March 2021 Nature; The road keeps getting bumpier for a vaccine that most researchers say is safe and effective and has huge potential to protect large swathes of the world’s population. Less than a day after the University of Oxford and the pharmaceutical firm AstraZeneca reported positive early results from the largest trial so far of their COVID-19 vaccine, officials at a US government agency overseeing the trial questioned claims about the vaccine’s efficacy.

“The world, the species, depends on this vaccine. This is 2.5 billion people’s worth of vaccine,” says Eric Topol, a physician-scientist and director of the Scripps Research Translational Institute in La Jolla, California. Lingering questions over the latest trial are “a real mess”, he adds.
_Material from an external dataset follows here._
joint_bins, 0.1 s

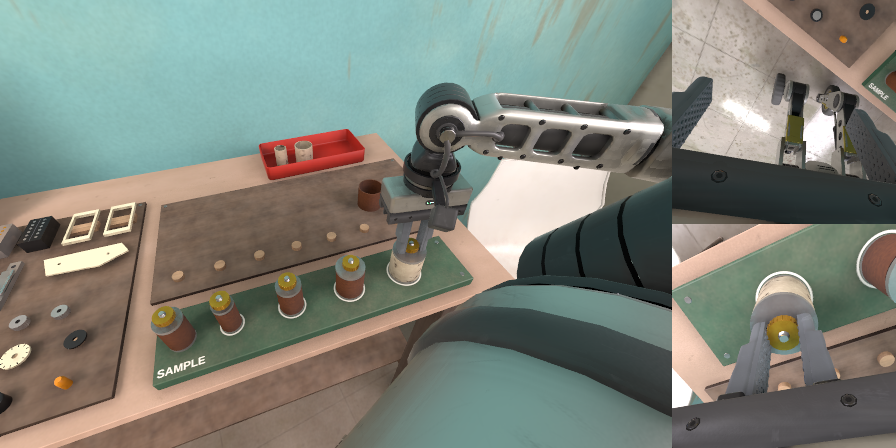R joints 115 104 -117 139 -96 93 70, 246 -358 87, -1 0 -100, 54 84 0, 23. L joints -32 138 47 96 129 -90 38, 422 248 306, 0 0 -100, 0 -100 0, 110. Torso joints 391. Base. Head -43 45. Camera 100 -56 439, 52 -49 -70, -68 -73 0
The latest development might amount to “nothing more than a technicality”, says Stephen Griffin, a virologist at the University of Leeds, UK. But it highlights issues regarding how trial data are being communicated through press releases.

The news comes a week after countries across Europe temporarily halted roll-outs to review reports of rare blood-clotting conditions in a handful of vaccinated individuals. The vaccine has since been deemed safe by the European Medicines Agency (EMA) and continues to be recommended by the World Health Organization (WHO).

Amid the uncertainty, Nature looks at everything we do and don’t know about the AstraZeneca vaccine.

What is the vaccine’s role in the pandemic?

Unlike many of the vaccines, which are expensive and must be stored at very low temperatures, the Oxford–AstraZeneca vaccine can be kept in an ordinary fridge and costs a few dollars per dose. And, because it is expected to be produced on a huge scale, it could play a vital part in quelling the pandemic.

For the moment, “in many countries, especially on the African continent, the AstraZeneca vaccine is the only one that will be available in substantial quantities,” says Shabir Madhi, a vaccinologist at the University of the Witwatersrand in Johannesburg, South Africa.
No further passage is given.